ZH: Did you achieve everything you wanted to do with O Pioneers!!!? Is there anything you really wanted to do and just never had the chance to?

ES: I was pretty content with everything we did. I would have liked to have put out more full lengths and maybe done some more northwest tours, but it was what it was. I was the one who called the shots, and I’m fully aware of that. I believe we are going to do a European tour in the spring before we officially call it a day, but that would also be on the list of things I wish we could have done.

ZH: The latter part of the OP!!! catalog really seems to drift away from more folk inspired punk and started to become just aggressive melodic rock. What sparked that?

ES: I started to realize that the folk punk stuff, I think along with everyone else, was getting over-saturated. I really started to get burned out on some of the people that were around in that scene. I remember playing a show with Pat the Bunny in CT and I heard him say something like “drop out of school, ‘cause school is fucking stupid”, and it stopped me in my tracks. There were a ton of 14-18 year old kids there, and I was like , what if someone took that to heart cause some junkie subscribed to this lifestyle? Who fucking tells kids to drop out of school? I mean I’m not one to tell someone what to do or say, but I remember specifically at that moment being like “fuck this.” I’m still an avid supporter of DIY culture and business, but I just remembered thinking at that moment, that what he was saying wasn’t cool. And I felt there was a lot of that surrounding the Folk Punk movement. Also at that time I was getting into louder music, and just generally wanting to play some different things.

ZH: What made you decide to start toning back OP!!!? When did you realize it was time to throw in the towel? Was it a singular moment, or just something that became pretty apparent over time?

ES: As I had mentioned earlier, I just took a step back and realized, the 4 other people playing with me, were playing MY songs. Not necessarily songs they had attachments to, or were committed to. They meant nothing more to them then helping me out as a friend. Well that’s not entirely true, as the 4 people who are in my band have become amazing friends because of their interest in my band, but never the less, it felt weird to think of it in that situation. I wanted to start something new and fresh for a couple of years, but it just always felt easier to continue on the momentum of OP!!! But these new songs, they just felt different. They had a different attitude, they were more complex, more compelling, and with three guitar players, a lot fucking louder. We also all kind of bonded on Archers of Loaf and Jawbox, and just really had a good time being around one another. So when I brought up the change to everyone, I feel like everyone was ready for it, and ready to start something new.

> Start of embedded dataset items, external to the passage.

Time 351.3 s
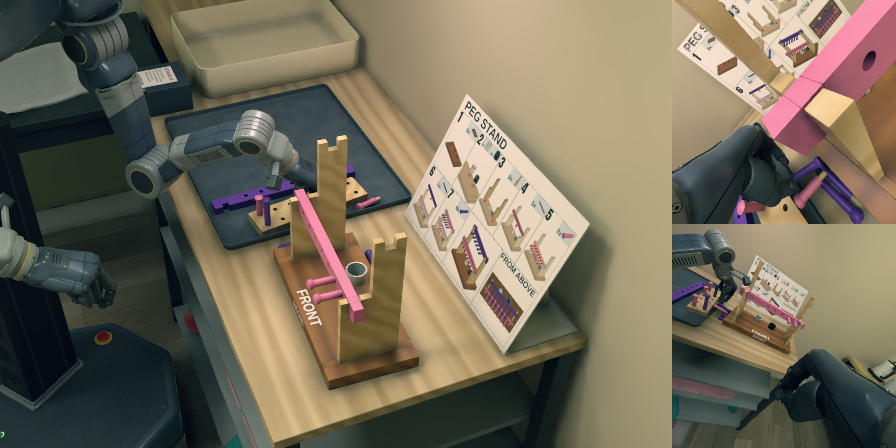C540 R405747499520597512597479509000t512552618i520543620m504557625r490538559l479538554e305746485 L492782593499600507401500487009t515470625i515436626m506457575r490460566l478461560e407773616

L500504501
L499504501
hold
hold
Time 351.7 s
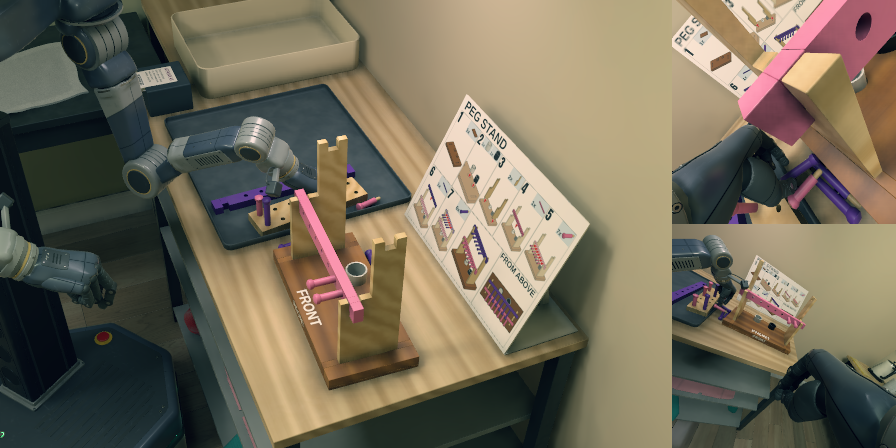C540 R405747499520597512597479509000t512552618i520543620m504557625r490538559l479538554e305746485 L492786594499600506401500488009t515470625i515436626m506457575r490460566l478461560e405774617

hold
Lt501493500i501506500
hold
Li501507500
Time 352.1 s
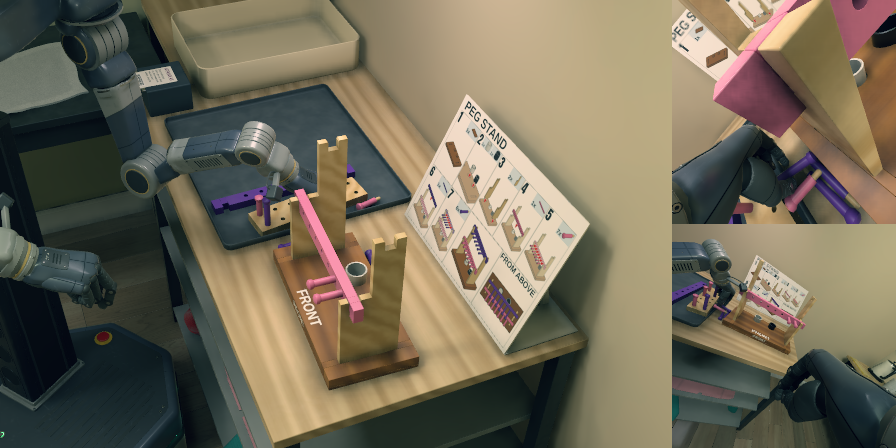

ZH: So you have a tour coming up here in the winter, is that it? Any last show or last record?

ES: The last US OP!!! tour will be this winter, and we are hoping for a European tour in spring. We will be doing the US and Euro tour with New Bruises (who happen to be 3/5ths of the people in Black Clouds/OP!!!). The last OP!!! release was the split with Andrew Jackson Jihad. Those are three of the best-written and best recorded OP!!! songs ever, so I’m beyond excited that that was the last record.

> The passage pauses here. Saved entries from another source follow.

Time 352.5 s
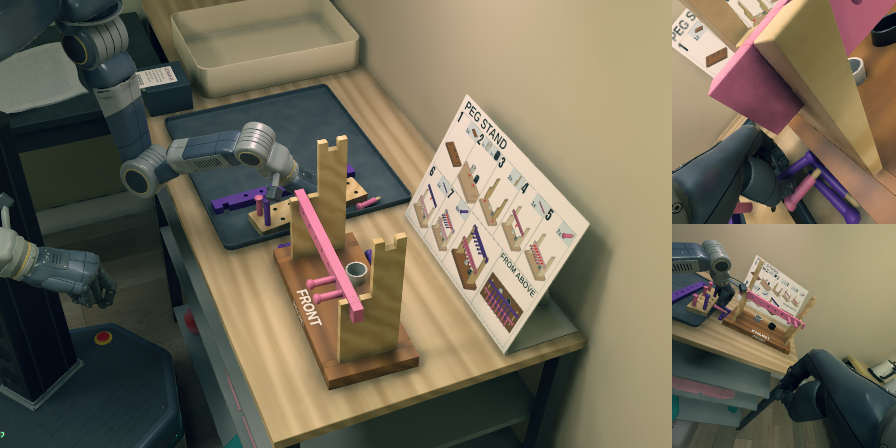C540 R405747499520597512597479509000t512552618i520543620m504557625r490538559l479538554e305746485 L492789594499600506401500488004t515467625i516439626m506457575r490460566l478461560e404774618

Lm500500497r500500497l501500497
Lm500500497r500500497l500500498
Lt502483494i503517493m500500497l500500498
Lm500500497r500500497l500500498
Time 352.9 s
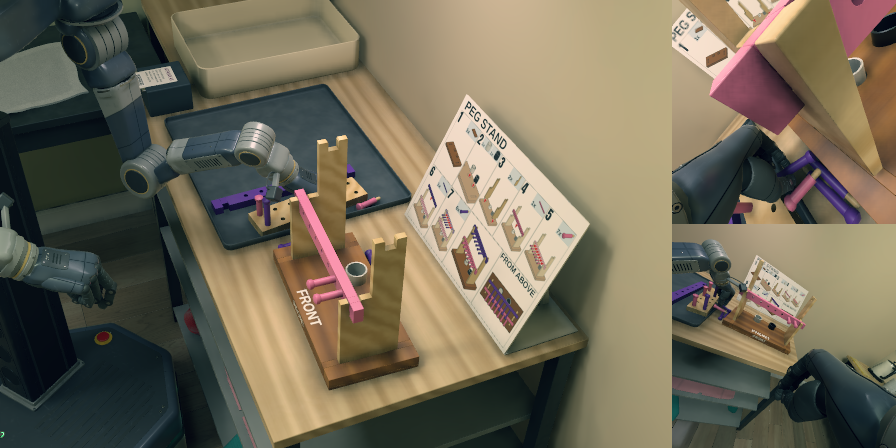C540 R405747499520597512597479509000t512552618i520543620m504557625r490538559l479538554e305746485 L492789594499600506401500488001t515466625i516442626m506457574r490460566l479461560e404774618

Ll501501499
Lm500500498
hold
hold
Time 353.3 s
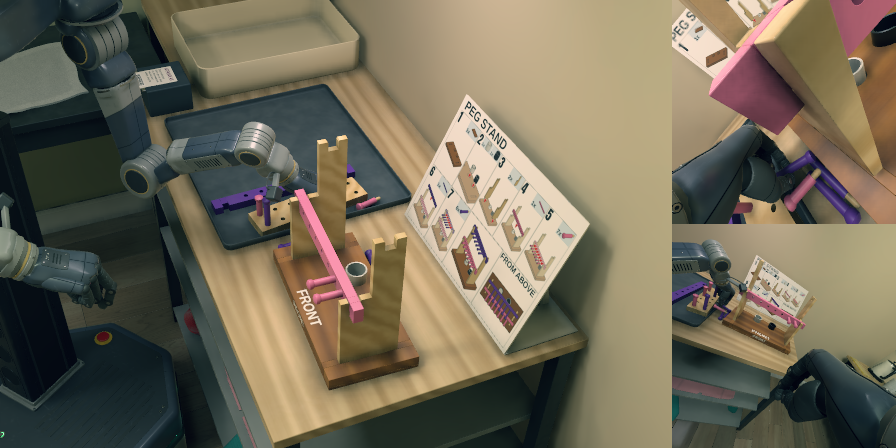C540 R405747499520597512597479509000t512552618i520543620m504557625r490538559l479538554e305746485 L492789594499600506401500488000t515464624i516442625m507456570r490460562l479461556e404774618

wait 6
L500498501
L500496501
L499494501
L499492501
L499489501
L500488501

ZH: What’s next from here?

ES: We are going to be doing the winter tour, and releasing a digital discography for free on Kiss of Death. While we are doing this winter tour we are going to play a couple of new songs from our new band Black Clouds. The first record we are putting out for that is going to be a split LP with Tigers Jaw on Run For Cover Records. I’m not sure exactly when it’s coming out. But I know it’s coming out soon!